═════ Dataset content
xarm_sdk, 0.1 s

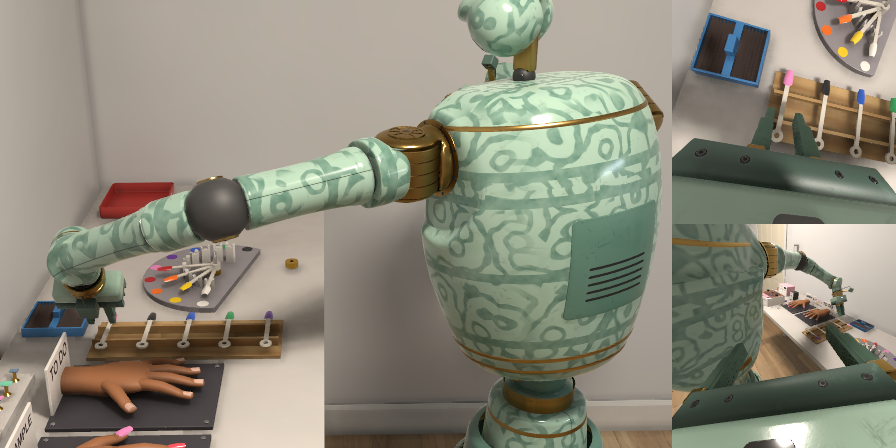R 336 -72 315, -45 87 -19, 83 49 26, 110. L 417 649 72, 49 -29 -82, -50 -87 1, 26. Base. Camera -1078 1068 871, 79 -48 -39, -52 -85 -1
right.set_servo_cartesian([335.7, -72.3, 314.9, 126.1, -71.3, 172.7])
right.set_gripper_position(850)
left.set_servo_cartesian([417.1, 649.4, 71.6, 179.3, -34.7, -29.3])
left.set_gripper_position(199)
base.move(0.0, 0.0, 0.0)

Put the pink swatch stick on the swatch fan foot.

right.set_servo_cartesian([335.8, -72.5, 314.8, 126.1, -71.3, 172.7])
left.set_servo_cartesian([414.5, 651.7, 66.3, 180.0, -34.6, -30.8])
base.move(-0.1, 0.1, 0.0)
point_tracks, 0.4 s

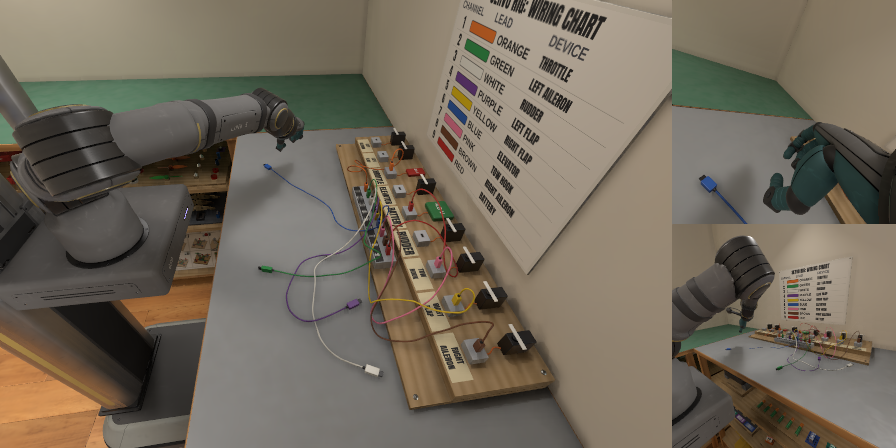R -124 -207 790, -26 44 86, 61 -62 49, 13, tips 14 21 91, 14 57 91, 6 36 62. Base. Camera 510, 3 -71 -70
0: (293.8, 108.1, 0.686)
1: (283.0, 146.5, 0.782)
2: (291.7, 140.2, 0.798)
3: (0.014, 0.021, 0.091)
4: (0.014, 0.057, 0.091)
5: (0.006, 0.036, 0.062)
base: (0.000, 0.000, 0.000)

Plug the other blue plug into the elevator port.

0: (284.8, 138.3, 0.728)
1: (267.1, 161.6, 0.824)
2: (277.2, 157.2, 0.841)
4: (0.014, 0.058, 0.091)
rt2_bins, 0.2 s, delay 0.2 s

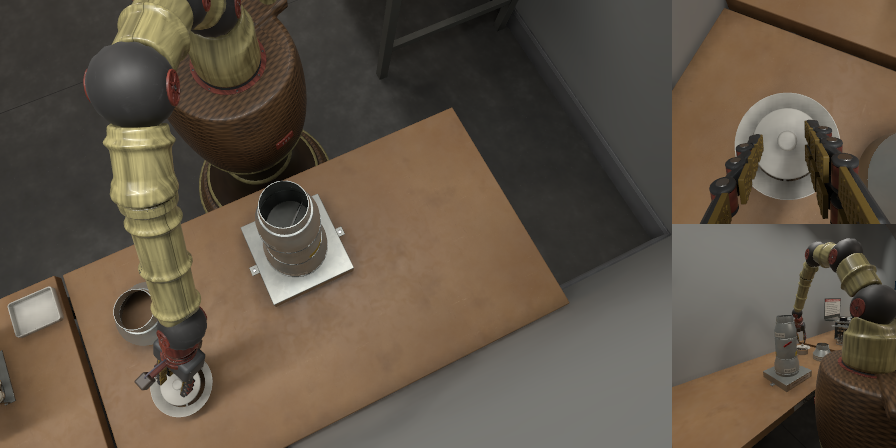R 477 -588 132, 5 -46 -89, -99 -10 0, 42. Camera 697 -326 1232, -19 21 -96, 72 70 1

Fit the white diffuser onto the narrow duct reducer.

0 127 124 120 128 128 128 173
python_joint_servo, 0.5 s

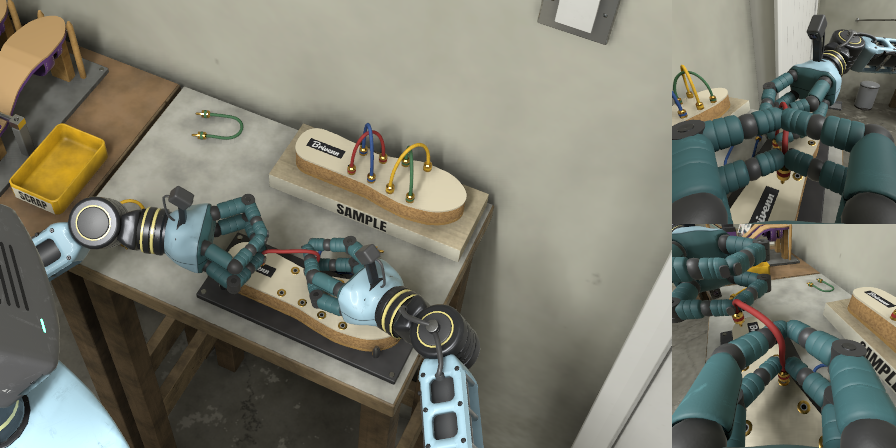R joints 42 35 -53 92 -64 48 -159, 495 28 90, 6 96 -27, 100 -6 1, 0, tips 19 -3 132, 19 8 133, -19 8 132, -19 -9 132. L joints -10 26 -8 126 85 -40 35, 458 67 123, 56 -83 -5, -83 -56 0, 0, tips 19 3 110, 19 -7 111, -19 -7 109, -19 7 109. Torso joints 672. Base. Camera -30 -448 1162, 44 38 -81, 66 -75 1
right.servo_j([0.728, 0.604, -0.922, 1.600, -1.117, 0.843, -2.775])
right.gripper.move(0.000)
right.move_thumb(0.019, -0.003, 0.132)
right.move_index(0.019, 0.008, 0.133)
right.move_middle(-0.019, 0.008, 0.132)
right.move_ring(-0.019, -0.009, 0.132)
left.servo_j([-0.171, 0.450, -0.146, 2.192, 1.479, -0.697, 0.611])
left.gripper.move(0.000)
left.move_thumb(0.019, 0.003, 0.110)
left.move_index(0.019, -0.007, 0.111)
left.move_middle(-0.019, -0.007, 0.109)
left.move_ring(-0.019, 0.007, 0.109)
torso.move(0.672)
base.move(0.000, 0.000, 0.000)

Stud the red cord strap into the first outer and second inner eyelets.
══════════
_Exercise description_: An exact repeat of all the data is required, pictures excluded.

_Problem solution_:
xarm_sdk, 0.1 s

R 336 -72 315, -45 87 -19, 83 49 26, 110. L 417 649 72, 49 -29 -82, -50 -87 1, 26. Base. Camera -1078 1068 871, 79 -48 -39, -52 -85 -1
right.set_servo_cartesian([335.7, -72.3, 314.9, 126.1, -71.3, 172.7])
right.set_gripper_position(850)
left.set_servo_cartesian([417.1, 649.4, 71.6, 179.3, -34.7, -29.3])
left.set_gripper_position(199)
base.move(0.0, 0.0, 0.0)

Put the pink swatch stick on the swatch fan foot.

right.set_servo_cartesian([335.8, -72.5, 314.8, 126.1, -71.3, 172.7])
left.set_servo_cartesian([414.5, 651.7, 66.3, 180.0, -34.6, -30.8])
base.move(-0.1, 0.1, 0.0)
point_tracks, 0.4 s

R -124 -207 790, -26 44 86, 61 -62 49, 13, tips 14 21 91, 14 57 91, 6 36 62. Base. Camera 510, 3 -71 -70
0: (293.8, 108.1, 0.686)
1: (283.0, 146.5, 0.782)
2: (291.7, 140.2, 0.798)
3: (0.014, 0.021, 0.091)
4: (0.014, 0.057, 0.091)
5: (0.006, 0.036, 0.062)
base: (0.000, 0.000, 0.000)

Plug the other blue plug into the elevator port.

0: (284.8, 138.3, 0.728)
1: (267.1, 161.6, 0.824)
2: (277.2, 157.2, 0.841)
4: (0.014, 0.058, 0.091)
rt2_bins, 0.2 s, delay 0.2 s

R 477 -588 132, 5 -46 -89, -99 -10 0, 42. Camera 697 -326 1232, -19 21 -96, 72 70 1

Fit the white diffuser onto the narrow duct reducer.

0 127 124 120 128 128 128 173
python_joint_servo, 0.5 s

R joints 42 35 -53 92 -64 48 -159, 495 28 90, 6 96 -27, 100 -6 1, 0, tips 19 -3 132, 19 8 133, -19 8 132, -19 -9 132. L joints -10 26 -8 126 85 -40 35, 458 67 123, 56 -83 -5, -83 -56 0, 0, tips 19 3 110, 19 -7 111, -19 -7 109, -19 7 109. Torso joints 672. Base. Camera -30 -448 1162, 44 38 -81, 66 -75 1
right.servo_j([0.728, 0.604, -0.922, 1.600, -1.117, 0.843, -2.775])
right.gripper.move(0.000)
right.move_thumb(0.019, -0.003, 0.132)
right.move_index(0.019, 0.008, 0.133)
right.move_middle(-0.019, 0.008, 0.132)
right.move_ring(-0.019, -0.009, 0.132)
left.servo_j([-0.171, 0.450, -0.146, 2.192, 1.479, -0.697, 0.611])
left.gripper.move(0.000)
left.move_thumb(0.019, 0.003, 0.110)
left.move_index(0.019, -0.007, 0.111)
left.move_middle(-0.019, -0.007, 0.109)
left.move_ring(-0.019, 0.007, 0.109)
torso.move(0.672)
base.move(0.000, 0.000, 0.000)

Stud the red cord strap into the first outer and second inner eyelets.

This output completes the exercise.